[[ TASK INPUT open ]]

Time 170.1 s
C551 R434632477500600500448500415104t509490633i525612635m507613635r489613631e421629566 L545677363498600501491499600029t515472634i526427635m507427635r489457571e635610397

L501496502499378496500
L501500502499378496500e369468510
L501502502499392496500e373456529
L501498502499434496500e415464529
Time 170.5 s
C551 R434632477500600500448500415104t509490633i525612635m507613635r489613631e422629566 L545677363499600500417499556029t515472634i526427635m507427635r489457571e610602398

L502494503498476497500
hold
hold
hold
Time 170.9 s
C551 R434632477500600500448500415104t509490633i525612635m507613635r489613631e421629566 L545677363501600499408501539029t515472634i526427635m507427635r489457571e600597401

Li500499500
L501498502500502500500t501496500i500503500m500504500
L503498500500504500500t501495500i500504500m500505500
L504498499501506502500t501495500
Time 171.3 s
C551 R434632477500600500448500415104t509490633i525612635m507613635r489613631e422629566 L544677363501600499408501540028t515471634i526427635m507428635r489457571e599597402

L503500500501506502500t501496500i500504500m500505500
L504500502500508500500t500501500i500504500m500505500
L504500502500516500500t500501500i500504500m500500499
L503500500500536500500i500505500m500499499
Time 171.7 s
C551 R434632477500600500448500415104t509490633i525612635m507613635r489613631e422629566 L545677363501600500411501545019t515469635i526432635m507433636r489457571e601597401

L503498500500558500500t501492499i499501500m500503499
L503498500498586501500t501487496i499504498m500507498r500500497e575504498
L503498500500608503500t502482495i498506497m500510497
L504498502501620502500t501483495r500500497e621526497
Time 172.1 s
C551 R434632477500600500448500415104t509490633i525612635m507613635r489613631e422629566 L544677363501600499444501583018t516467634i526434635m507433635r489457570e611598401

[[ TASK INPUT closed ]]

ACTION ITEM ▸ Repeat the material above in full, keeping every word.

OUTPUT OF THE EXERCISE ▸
Time 170.1 s
C551 R434632477500600500448500415104t509490633i525612635m507613635r489613631e421629566 L545677363498600501491499600029t515472634i526427635m507427635r489457571e635610397

L501496502499378496500
L501500502499378496500e369468510
L501502502499392496500e373456529
L501498502499434496500e415464529
Time 170.5 s
C551 R434632477500600500448500415104t509490633i525612635m507613635r489613631e422629566 L545677363499600500417499556029t515472634i526427635m507427635r489457571e610602398

L502494503498476497500
hold
hold
hold
Time 170.9 s
C551 R434632477500600500448500415104t509490633i525612635m507613635r489613631e421629566 L545677363501600499408501539029t515472634i526427635m507427635r489457571e600597401

Li500499500
L501498502500502500500t501496500i500503500m500504500
L503498500500504500500t501495500i500504500m500505500
L504498499501506502500t501495500
Time 171.3 s
C551 R434632477500600500448500415104t509490633i525612635m507613635r489613631e422629566 L544677363501600499408501540028t515471634i526427635m507428635r489457571e599597402

L503500500501506502500t501496500i500504500m500505500
L504500502500508500500t500501500i500504500m500505500
L504500502500516500500t500501500i500504500m500500499
L503500500500536500500i500505500m500499499
Time 171.7 s
C551 R434632477500600500448500415104t509490633i525612635m507613635r489613631e422629566 L545677363501600500411501545019t515469635i526432635m507433636r489457571e601597401

L503498500500558500500t501492499i499501500m500503499
L503498500498586501500t501487496i499504498m500507498r500500497e575504498
L503498500500608503500t502482495i498506497m500510497
L504498502501620502500t501483495r500500497e621526497
Time 172.1 s
C551 R434632477500600500448500415104t509490633i525612635m507613635r489613631e422629566 L544677363501600499444501583018t516467634i526434635m507433635r489457570e611598401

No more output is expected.